We left off yesterday at the point that the concentration of political power and organized corruption cannot be divided because they are both part of the very essence of the system. The mafia state has a distinct advantage over traditional mafias. Whereas the latter must reach their goals either by blackmail or by intimidation, a mafia state by definition has the power of the state behind it. Therefore it can “adjust” laws according to its needs. In brief, the “organized upperworld” makes its own illegal activities quasi-legal. Acquiring ill-gotten riches no longer must be hidden.
The new mafia state is different in this respect from both the Horthy regime and the Soviet system. The Hungarian ruling elite between the two world wars didn’t want to change the “economic elite”–with the notable exception of the expropriation of Jewish property in its last phase; it only wanted to enrich the already existing Christian middle class. In the Soviet Union the communists nationalized all private property. Both decisions were merely political decisions fairly uniformly applied. The situation is different in a mafia state. Instead of a uniform political will, decisions are individual and random. “What they like they take.”
As for the comparisons between Hungary’s mafia state and that of the former Soviet Union and its successor states, although the final result is the same, the road to it is different. In Russia and elsewhere east of Hungary the members of the former party elite managed to “privatize” state property. In Hungary economic power ended up for the most part in the hands of technocrats. In Russia the few non-apparatchiks who managed to get into the select circle of economic moguls were eventually sent packing or ended up in jail.

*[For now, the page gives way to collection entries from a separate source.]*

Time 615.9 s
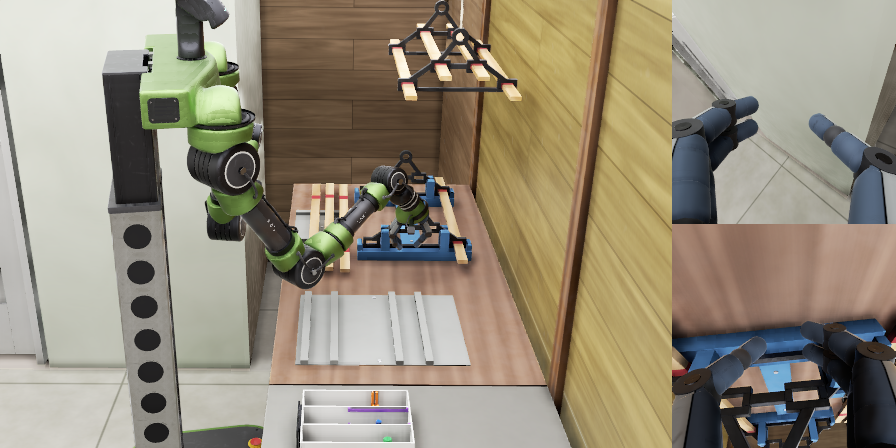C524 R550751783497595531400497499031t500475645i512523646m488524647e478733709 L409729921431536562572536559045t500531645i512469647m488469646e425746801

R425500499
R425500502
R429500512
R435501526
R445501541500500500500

In Hungary, when Fidesz appeared, “the field” was already taken. In order to change the current state of affairs Fidesz either has to get rid of members of the economic elite or make them part of the “family” or “service nobility”. Fidesz’s misfortune is that in Hungary, as opposed to Russia and its satellites, a true democratic process had already begun. In order for Viktor Orbán to reach his final goal, the very institutions of Hungary’s fragile democracy must be eliminated. We are not at this point yet and it depends on the Hungarian voters whether Orbán can succeed or not. In Poland there was a similar attempt by the Kaczynski brothers but their attempt failed.
How is Hungary’s current political elite handling this takeover of economic power? The ideology behind the process is a “national war of independence.” The first step is trying to achieve a certain percentage of Hungarian ownership in the various business sectors. Next, the government begins to force out legitimate owners of enterprises by levying extra taxes, forbidding the construction of new malls, imposing impossible requirements to obtain a building permit, or as in the case of the French firm Suez in Pécs, by simply taking over the company by force. Often the state itself buys the foreign-owned company and after a short while the company is sold to a friend of “the family.” There have been cases (notably MOL and E.ON) where the elite at public expense purchased large blocks of stock or buy entire companies at prices way above their market value.
One of the most brazen takeovers of a business sector is the tobacconist shop tenders. This time the mafia elite decided to change the law in order to create a state monopoly by which it impoverished forty or fifty thousand small businessmen. Why did they have to deprive relatively poor mom and pop store owners of their livelihood? Because the “the family” must be continually extended outward, giving gifts to the small fry in the organized “upperworld.” By making tobacco products a monopoly, additional revenues will reach the treasury while those relatively few shops that can sell cigarettes will be owned by “clients” who will have a guaranteed income. Killing two birds with one stone.
Although it is becoming crystal clear that the selection of the future tobacconists was fraudulent, there will be no legal consequences. By now both the police and the prosecutor’s office are part of the organized “upperworld.” We already know that these cases will never reach the courts because the prosecutors announced that there is nothing to investigate.
Analysts often talk about certain Fidesz moves as irrational and self-defeating. The tobacconist shop scandal is one of the examples. Magyar thinks that, according to Fidesz logic, the creation of a monopoly and its distribution to clients is a perfectly rational move. “I can do what I want and therefore I go ahead.” Of course, not all Fidesz moves work out, and we will see whether the tobacco affair does or doesn’t hurt the party and Viktor Orbán personally. For the time being it has not. According to the latest polls Fidesz’s lead is assured. What helps the Orbán government survive these scandals are the limits the central power puts on information flow through its stranglehold on public television and radio and other media outlets.
According to Magyar, the mafia state is waging a national war of independence against its own citizens by taking away their wealth and freedom. It is eliminating the sanctity of private property. It is introducing the right to collect taxes before anyone else. It talks about Christianity but takes care of only its “adopted family”; it is cruel to those outside the charmed circle. It preaches about family but what it actually means is the family adopted by the organized “upperworld.” It heralds a society based on work when it receives its income from “protection money” taken from others. “The mafia state is a privatized form of a parasite polity which preaches work but ‘drinks’ dues. But it is no speculator. It goes for the sure thing.”